Creating and digitizing metadata[edit]

Participant Quote
p1 "The only metadata that existed was small sticker on each item, like “Ostrich skeleton”. We don’t know when the object came, who donated it. We can’t generate that. We’ve been focusing a lot on the techniques of bone maceration to be more specific about this kind of information: what was the technique that was used to create the exhibit, info about the subject animal. They aren’t even sure what animals they have skeletons of sometimes. We work with professors to classify this information."
p8 "The pictures were numbered, and I got a word document for each numbered picture with a description. I supplemented those descriptions, and also changed the filename to a descriptive one. Other images I had to identify myself (they weren’t listed in the document). Data was messy: image list was in one document, descriptions were in another document. Preparation was very manual, required original research. For example, [microscope] power information. Sometimes this was listed in the description, but had to estimate this myself for many [pathology slides]."
p10 "Some of the [historical documents] were of a paper format that scanners could not read. In older days, content was on paper that cannot be scanned easily. Without metadata uploads are useless, but sometimes [the GLAM institution] do not even know what is the metadata for an item!"
p7 "My work was mostly in metadata preparation, [figuring out] how we can get/define metadata that wasn’t structured in the original metadata file. Wanted content that represented European sound creation. 1 million audio files accompanied by metadata. Need to create a selection that would represent content created in Europe. One problem that I needed to get a solution for was how to identify content from Europe when the metadata was unstructured? Could be that the location field would be a place in London, but it would be non-standardized, non-normalized. We used a service to get a lot of metadata about the sounds in the recording."

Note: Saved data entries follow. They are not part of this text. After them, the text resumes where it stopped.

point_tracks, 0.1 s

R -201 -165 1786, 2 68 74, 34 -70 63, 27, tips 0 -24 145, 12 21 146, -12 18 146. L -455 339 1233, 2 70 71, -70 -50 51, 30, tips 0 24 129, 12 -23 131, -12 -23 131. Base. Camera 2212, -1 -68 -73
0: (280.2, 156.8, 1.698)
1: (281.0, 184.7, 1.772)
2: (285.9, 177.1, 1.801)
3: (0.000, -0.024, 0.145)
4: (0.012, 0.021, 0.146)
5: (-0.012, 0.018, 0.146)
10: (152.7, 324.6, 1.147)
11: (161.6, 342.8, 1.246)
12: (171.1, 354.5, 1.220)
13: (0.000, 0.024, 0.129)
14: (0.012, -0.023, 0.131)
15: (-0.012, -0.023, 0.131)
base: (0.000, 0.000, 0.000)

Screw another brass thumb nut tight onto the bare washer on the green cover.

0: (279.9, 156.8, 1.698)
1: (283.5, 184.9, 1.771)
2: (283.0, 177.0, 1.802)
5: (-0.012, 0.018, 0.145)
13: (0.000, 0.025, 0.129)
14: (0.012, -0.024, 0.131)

  • Generating new metadata. Another challenge that many GLAM organizations face early in the project (before upload) is improving the metadata of their collections so that there is sufficient metadata available about each item that it can be legally uploaded to Commons, and discovered and used once it's there. Since many of these items are historical, cultural, or scientific records and artifacts, subject matter expertise (and sometimes a fair degree of detective work) is necessary to create this metadata. Examples include: the creator or copyright holder of the media items, the preservation or preparation technique used to create the object depicted (p1 above), and the power of the microscope used to create a pathology slide (p7 above).

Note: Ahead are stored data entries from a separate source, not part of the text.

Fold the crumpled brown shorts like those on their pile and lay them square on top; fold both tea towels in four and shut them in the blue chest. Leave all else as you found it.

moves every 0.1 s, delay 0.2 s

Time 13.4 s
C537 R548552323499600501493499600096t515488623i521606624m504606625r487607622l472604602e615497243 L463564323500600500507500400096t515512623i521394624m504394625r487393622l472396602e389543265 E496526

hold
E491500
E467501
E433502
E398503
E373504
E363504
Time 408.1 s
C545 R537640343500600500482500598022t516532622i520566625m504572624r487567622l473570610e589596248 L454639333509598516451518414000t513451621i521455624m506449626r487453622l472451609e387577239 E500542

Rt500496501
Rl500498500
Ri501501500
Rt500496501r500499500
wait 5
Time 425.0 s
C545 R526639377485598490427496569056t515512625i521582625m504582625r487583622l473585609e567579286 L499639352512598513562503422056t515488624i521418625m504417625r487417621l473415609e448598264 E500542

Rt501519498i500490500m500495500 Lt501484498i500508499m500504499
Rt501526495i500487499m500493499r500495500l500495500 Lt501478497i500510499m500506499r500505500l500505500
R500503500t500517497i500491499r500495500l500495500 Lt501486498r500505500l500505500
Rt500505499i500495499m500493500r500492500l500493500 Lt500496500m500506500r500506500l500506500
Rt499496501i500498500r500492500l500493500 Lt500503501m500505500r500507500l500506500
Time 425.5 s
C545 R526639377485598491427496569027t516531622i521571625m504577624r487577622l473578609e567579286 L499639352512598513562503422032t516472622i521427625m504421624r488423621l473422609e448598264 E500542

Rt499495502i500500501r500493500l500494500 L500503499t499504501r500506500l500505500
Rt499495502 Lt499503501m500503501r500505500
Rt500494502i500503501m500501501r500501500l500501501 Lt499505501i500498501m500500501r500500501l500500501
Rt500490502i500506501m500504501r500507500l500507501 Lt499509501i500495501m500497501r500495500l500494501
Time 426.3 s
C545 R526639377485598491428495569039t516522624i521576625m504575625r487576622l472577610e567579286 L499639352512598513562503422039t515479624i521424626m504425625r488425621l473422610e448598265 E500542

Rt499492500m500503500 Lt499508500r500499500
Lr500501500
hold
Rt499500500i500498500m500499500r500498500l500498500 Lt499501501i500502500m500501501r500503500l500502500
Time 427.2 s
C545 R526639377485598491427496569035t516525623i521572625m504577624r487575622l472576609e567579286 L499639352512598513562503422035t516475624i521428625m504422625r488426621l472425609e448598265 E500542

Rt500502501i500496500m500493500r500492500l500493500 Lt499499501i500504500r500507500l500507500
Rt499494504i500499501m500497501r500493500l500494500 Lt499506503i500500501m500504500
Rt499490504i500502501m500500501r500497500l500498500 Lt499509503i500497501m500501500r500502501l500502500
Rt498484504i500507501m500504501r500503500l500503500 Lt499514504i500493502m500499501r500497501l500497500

  • Digitizing analog metadata. Metadata about the items depicted in digital media is often not recorded digitally, as in the case of the skeleton labels described by p1 above. In other cases, print media must be scanned and converted to digital document format for upload. Metadata about these documents is often embedded in the text itself: OCR technology can sometimes help with extracting this metadata (for example, title and author), but in many cases the condition of the printed artifact, the language of the artifact, or the quality of the scanned image thwart automated OCR and automated metadata extraction. In these cases, item or collection-level metadata must be transcribed by hand (or at best, copy/pasted in plaintext), which is a time-consuming and error prone process. Several GLAMs reported leaving valuable metadata out of the upload because the cost of extracting it from the source was too high.